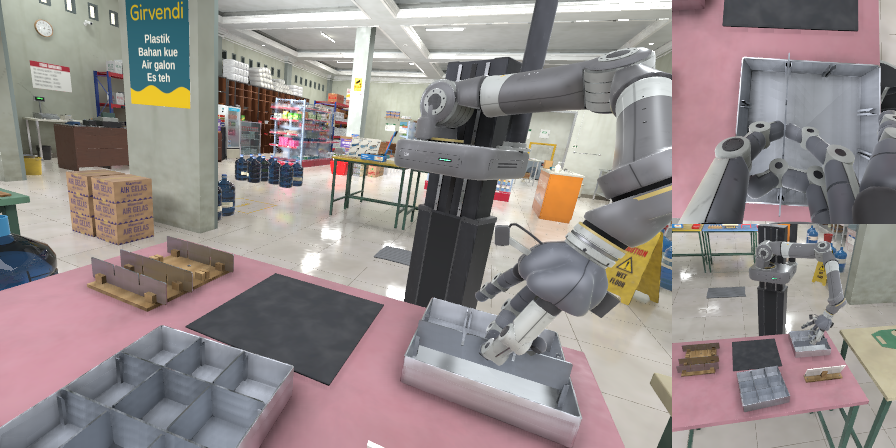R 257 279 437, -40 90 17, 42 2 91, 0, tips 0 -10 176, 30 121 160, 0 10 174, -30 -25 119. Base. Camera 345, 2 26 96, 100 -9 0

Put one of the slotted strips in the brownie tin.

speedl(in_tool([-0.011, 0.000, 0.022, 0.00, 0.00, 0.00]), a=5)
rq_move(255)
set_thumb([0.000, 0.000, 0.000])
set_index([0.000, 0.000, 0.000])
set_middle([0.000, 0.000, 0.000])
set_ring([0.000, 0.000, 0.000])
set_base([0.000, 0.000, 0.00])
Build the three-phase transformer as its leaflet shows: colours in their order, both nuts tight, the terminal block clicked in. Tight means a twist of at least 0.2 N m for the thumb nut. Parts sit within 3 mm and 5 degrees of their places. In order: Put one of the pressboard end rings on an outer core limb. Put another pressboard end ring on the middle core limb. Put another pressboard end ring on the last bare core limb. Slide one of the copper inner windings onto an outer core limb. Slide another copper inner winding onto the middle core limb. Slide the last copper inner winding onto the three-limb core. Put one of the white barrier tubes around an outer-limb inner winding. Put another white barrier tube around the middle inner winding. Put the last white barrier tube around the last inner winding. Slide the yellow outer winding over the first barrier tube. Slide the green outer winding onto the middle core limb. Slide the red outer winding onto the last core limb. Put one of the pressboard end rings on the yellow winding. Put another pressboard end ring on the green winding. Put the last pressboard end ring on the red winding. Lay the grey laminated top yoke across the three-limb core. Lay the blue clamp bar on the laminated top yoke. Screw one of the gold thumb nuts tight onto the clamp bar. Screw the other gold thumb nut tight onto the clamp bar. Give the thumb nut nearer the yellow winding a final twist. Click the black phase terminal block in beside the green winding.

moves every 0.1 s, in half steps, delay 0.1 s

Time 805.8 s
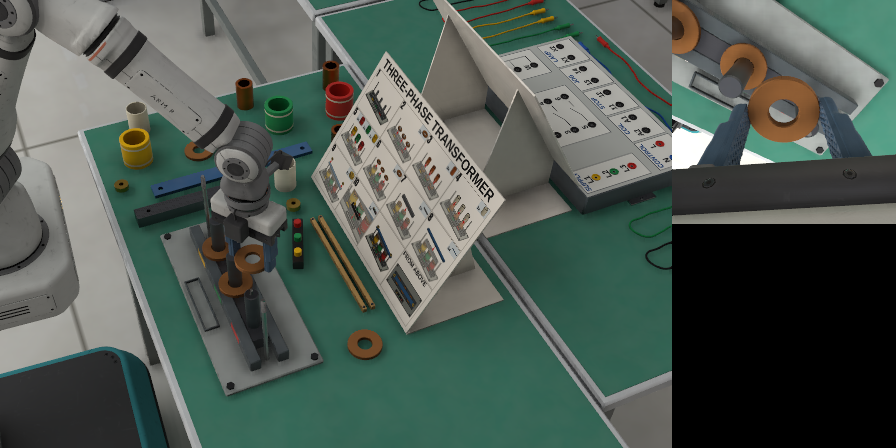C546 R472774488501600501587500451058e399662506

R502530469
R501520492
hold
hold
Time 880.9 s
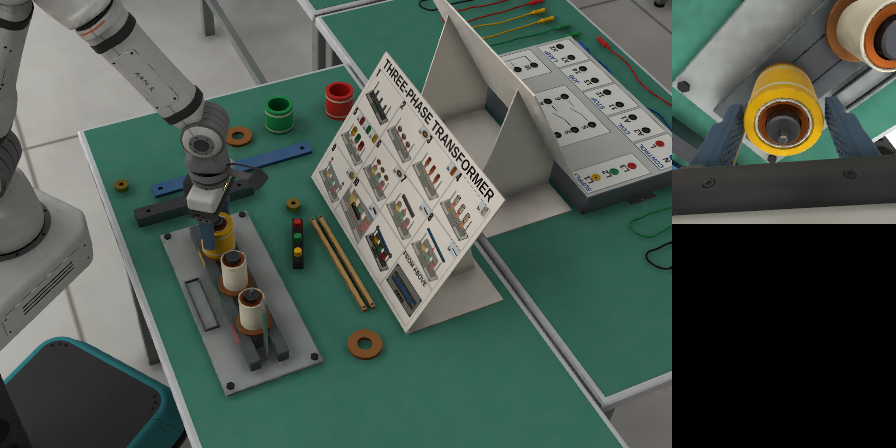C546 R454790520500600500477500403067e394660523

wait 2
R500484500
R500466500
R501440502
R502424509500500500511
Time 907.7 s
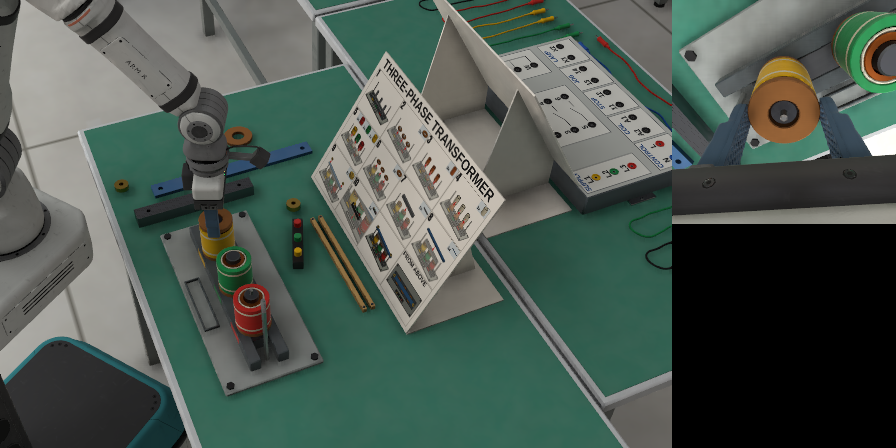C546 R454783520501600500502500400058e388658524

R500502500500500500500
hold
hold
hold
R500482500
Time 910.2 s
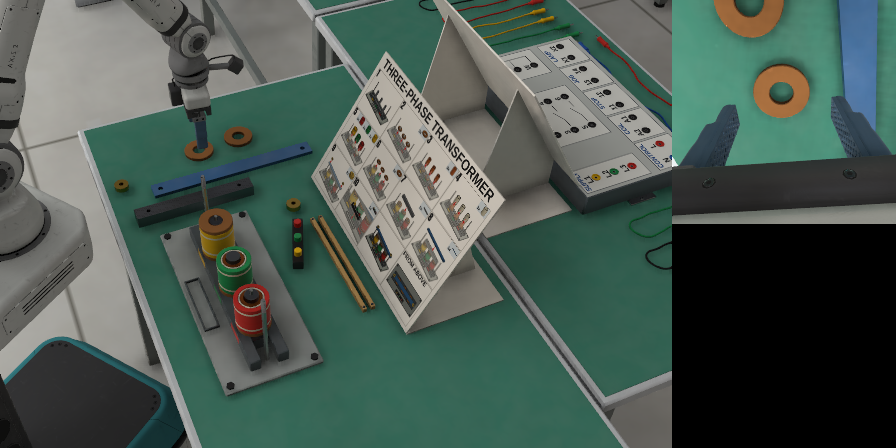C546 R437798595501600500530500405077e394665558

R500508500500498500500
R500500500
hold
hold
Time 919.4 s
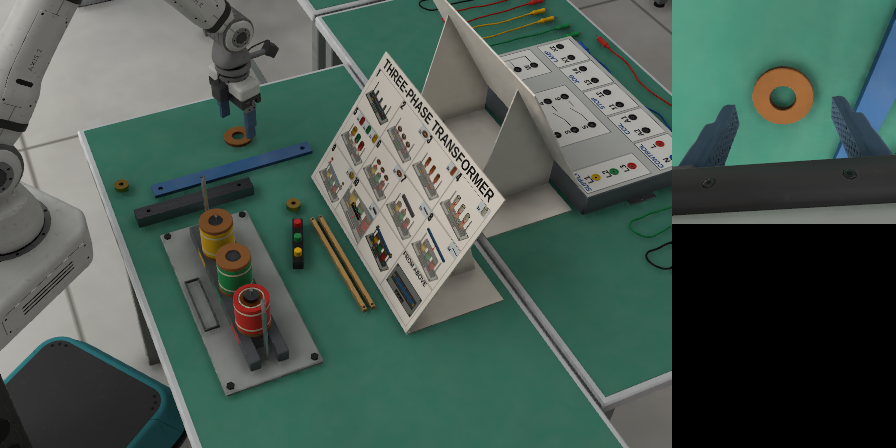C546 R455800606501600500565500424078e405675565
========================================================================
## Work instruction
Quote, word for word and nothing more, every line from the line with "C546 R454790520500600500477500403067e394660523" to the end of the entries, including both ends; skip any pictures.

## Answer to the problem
C546 R454790520500600500477500403067e394660523

wait 2
R500484500
R500466500
R501440502
R502424509500500500511
Time 907.7 s
C546 R454783520501600500502500400058e388658524

R500502500500500500500
hold
hold
hold
R500482500
Time 910.2 s
C546 R437798595501600500530500405077e394665558

R500508500500498500500
R500500500
hold
hold
Time 919.4 s
C546 R455800606501600500565500424078e405675565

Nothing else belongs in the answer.